There’s a lot of fuss made over films that manage to ‘get inside the mind of a criminal’, as though the average cinemagoer might be so unimpeachably ethical that only a storyteller of the highest order could persuade him or her to empathise with a wrong ‘un. Such films cast their audience members as complicit in some act of lawlessness, by aligning them with the perpetrators’ actions, motives and emotions. In Sofia Coppola’s The Bling Ring, that process takes all of 30 seconds, and is so utterly convincing that I’m still not sure whether any of the film’s supposed antiheroes did anything wrong.
As they roam from celebrity home to celebrity home, looting Louboutins and posing for photographs with Paris Hilton’s self-portrait-covered pillow cases, there’s rarely a sense that anything much is at stake. Leader of the pack Rebecca (Emma Watson’s Nicki is more of a comic foil) makes something of a catchphrase out of her frequent reassurance that “everything’s fine”, and most of the time I was inclined to agree with her. After all, the valuables the gang steal go habitually unnoticed by their complacent owners, their celebrity victims have — in many cases — got where they are today by methods scarcely more upstanding, and of course, it’s not stealing when rich, white people do it.
In the minds of the eponymous Ring, breaking into Orlando Bloom’s house and stealing a gold watch is more or less akin to going to a party at his place and taking a photograph of his fridge — it’s a memento, not a cause for legal action. The first name terms they use for the likes of Paris, Demi and Ashton are a glaring clue that there’s no particular division between victim and perpetrator here — both groups exist within the same amorphous Hollywood bubble. So when Marc asks Rebecca, “if I ever became not your friend any more, would you rob me?”, the answer is irrelevant. Some other Rebecca will.

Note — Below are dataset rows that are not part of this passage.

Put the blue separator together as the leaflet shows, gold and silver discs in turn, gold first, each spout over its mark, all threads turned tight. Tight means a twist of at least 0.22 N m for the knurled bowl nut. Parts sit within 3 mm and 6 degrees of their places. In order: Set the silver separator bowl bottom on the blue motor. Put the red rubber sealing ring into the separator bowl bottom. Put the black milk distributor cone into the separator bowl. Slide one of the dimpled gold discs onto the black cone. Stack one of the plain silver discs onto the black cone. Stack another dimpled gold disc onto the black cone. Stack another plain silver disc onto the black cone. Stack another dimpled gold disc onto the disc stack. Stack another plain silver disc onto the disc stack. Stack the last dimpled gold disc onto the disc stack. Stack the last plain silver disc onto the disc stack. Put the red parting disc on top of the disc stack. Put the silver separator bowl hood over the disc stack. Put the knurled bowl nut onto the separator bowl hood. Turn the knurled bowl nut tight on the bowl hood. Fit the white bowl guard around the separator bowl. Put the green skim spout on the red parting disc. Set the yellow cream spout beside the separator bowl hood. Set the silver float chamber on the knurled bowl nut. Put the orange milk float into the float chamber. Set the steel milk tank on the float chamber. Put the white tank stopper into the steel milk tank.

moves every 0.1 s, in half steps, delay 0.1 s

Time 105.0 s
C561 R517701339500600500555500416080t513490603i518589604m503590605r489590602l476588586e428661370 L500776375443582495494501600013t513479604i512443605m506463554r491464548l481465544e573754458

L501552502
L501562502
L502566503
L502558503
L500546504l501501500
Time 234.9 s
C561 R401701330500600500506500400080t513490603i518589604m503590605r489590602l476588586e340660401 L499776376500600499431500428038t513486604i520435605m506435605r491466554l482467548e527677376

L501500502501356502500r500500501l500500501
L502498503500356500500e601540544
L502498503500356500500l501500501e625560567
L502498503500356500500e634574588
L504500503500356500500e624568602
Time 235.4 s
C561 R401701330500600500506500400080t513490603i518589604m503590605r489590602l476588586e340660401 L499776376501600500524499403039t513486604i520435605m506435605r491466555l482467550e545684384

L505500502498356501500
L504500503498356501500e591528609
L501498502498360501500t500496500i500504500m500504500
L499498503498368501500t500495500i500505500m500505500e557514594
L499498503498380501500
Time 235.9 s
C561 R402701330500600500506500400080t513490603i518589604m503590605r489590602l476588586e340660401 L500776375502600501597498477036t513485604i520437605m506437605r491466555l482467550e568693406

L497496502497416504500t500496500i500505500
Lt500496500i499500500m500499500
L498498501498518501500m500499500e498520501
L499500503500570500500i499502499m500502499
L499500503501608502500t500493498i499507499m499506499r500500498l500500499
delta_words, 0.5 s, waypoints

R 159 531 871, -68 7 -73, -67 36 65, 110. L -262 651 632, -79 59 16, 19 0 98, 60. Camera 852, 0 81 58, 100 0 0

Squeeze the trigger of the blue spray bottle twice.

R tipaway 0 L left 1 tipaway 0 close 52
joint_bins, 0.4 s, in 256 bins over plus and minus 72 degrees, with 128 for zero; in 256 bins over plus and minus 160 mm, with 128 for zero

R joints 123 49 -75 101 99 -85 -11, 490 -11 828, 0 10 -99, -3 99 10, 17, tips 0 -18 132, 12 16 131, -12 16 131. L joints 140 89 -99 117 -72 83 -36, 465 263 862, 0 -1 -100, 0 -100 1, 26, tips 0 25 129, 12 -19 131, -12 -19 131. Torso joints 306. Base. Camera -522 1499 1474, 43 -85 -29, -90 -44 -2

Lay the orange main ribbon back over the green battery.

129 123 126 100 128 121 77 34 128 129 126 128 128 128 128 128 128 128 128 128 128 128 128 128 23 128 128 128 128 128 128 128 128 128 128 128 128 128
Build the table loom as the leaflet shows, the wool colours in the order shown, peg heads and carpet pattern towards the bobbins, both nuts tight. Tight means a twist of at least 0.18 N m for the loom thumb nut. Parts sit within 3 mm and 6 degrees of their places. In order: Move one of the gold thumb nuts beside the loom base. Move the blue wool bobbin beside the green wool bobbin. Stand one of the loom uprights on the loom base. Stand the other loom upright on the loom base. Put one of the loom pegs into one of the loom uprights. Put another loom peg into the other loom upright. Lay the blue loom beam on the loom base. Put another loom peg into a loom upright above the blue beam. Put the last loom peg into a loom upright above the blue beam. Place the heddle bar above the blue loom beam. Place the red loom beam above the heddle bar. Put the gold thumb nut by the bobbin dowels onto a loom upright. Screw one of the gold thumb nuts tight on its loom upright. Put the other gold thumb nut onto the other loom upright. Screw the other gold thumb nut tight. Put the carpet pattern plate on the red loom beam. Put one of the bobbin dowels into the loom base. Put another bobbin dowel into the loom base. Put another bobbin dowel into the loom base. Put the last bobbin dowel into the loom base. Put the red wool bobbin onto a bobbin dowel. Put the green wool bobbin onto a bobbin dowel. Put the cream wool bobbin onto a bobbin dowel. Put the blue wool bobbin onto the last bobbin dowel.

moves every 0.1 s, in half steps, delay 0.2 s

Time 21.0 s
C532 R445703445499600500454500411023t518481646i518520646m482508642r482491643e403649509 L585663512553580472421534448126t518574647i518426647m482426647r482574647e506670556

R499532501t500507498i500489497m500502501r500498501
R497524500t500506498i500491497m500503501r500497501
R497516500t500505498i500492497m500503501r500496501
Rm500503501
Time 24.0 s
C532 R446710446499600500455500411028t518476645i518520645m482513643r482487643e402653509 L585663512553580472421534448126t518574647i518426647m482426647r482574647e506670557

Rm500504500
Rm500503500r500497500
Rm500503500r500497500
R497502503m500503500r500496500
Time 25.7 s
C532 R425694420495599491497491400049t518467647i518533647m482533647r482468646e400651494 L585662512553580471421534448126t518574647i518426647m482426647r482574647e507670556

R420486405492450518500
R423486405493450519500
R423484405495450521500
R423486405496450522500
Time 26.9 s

This being a Sofia Coppola film, there are plenty of cameos, but for once they’re all completely justified. When the gang go to an LA club and spot Paris Hilton, shortly before they first investigate her living quarters, we realise that we’re essentially watching a documentary. Sure, Hilton is acting (sort of) and the kids aren’t actually members of the 2008 Hollywood crime syndicate from which the film takes its name, but the dynamic is largely the same. Tomorrow, Israel Broussard, Katie Chang and Claire Julien will be hot properties, and by June they’ll probably wind up back in the same club the scene was shot in, only this time as genuine VIPs. The lines they snort here might be a synthetic substitute, but who’s to say what went down at the film’s Cannes premiere the other night? Coppola must surely be awake to the self-reflexivity of all of this, not to mention the irony of poking fun at Paris Hilton, perhaps the only poster child for nepotism more widely cited than herself.
The late cinematographer Harris Savides locates the film somewhere in the intersection of a Ruben Östlund film and The Sims — all cold distance and static emptiness — but that does little to disguise the fact that this is Coppola’s most brazenly involved film to date, a mess of autobiographical ideas so dense that all pretence of objectivity is soon eradicated. It’s no wonder the bad guys are hard to pick out of a line-up.